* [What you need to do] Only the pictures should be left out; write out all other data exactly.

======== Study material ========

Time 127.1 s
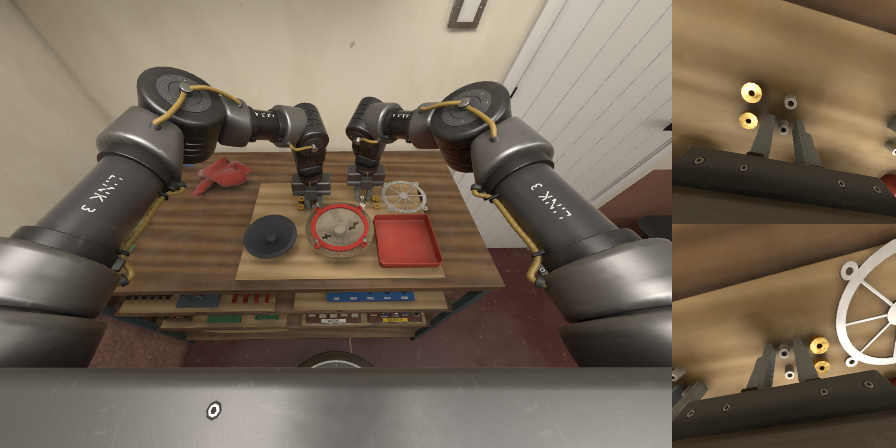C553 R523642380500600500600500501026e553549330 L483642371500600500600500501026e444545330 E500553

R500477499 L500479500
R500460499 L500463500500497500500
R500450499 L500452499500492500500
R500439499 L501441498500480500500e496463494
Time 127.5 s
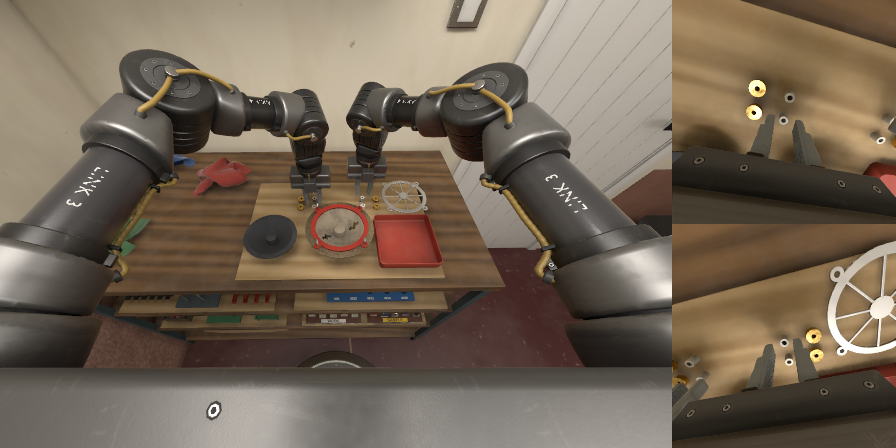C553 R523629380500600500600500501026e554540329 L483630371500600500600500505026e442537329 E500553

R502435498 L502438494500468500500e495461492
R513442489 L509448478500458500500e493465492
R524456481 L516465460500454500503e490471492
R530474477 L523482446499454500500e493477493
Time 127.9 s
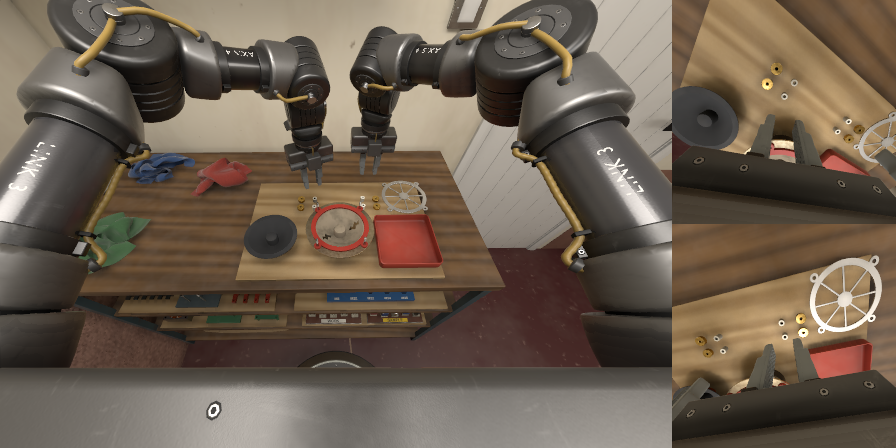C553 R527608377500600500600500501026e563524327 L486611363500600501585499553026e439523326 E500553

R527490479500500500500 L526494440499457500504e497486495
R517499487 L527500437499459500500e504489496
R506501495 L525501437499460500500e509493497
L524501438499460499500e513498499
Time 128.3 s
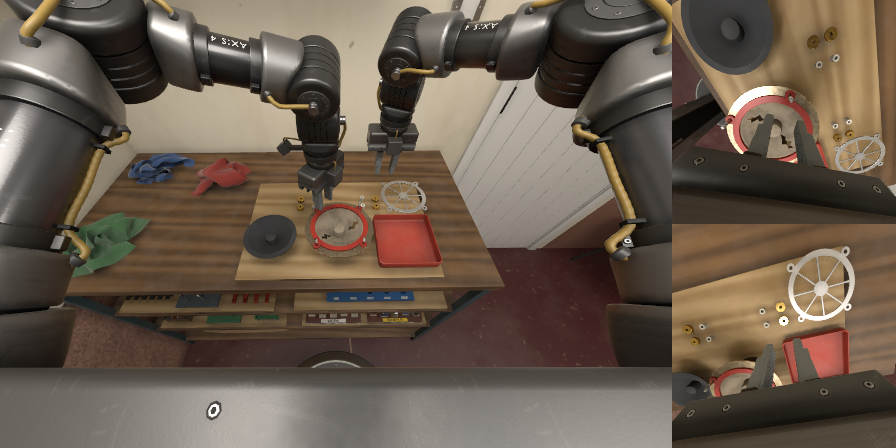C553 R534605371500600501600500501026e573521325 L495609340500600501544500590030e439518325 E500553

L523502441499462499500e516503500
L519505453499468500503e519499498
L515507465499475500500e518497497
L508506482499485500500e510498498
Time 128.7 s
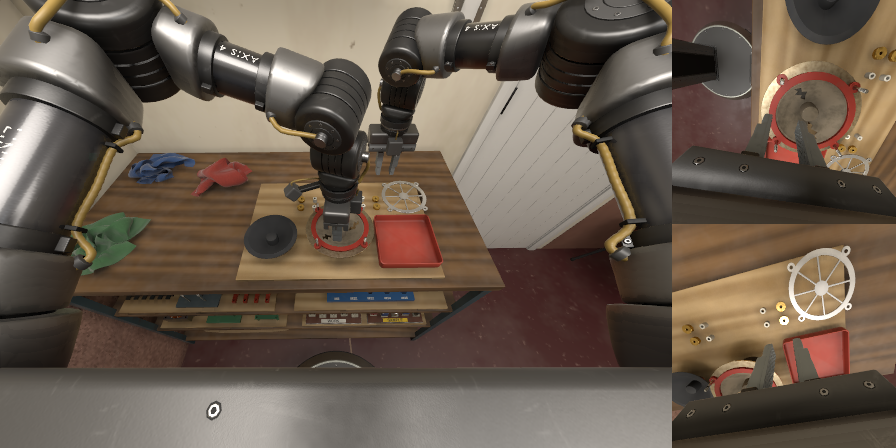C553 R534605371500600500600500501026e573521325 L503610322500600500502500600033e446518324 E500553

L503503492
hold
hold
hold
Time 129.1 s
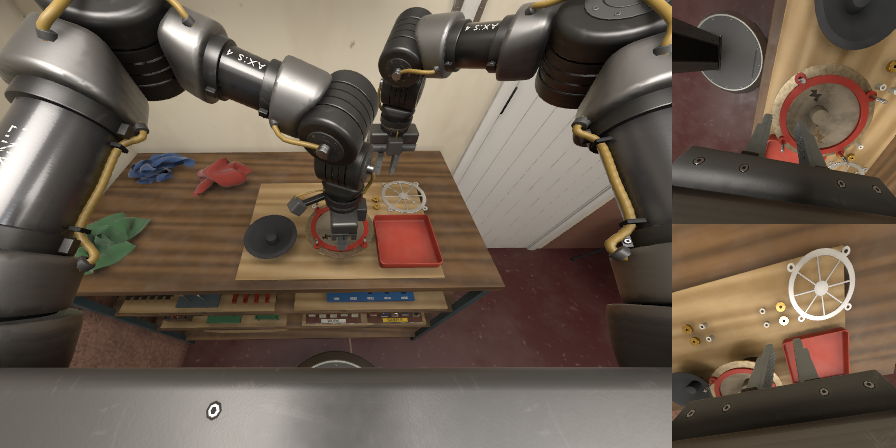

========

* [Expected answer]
Time 127.1 s
C553 R523642380500600500600500501026e553549330 L483642371500600500600500501026e444545330 E500553

R500477499 L500479500
R500460499 L500463500500497500500
R500450499 L500452499500492500500
R500439499 L501441498500480500500e496463494
Time 127.5 s
C553 R523629380500600500600500501026e554540329 L483630371500600500600500505026e442537329 E500553

R502435498 L502438494500468500500e495461492
R513442489 L509448478500458500500e493465492
R524456481 L516465460500454500503e490471492
R530474477 L523482446499454500500e493477493
Time 127.9 s
C553 R527608377500600500600500501026e563524327 L486611363500600501585499553026e439523326 E500553

R527490479500500500500 L526494440499457500504e497486495
R517499487 L527500437499459500500e504489496
R506501495 L525501437499460500500e509493497
L524501438499460499500e513498499
Time 128.3 s
C553 R534605371500600501600500501026e573521325 L495609340500600501544500590030e439518325 E500553

L523502441499462499500e516503500
L519505453499468500503e519499498
L515507465499475500500e518497497
L508506482499485500500e510498498
Time 128.7 s
C553 R534605371500600500600500501026e573521325 L503610322500600500502500600033e446518324 E500553

L503503492
hold
hold
hold
Time 129.1 s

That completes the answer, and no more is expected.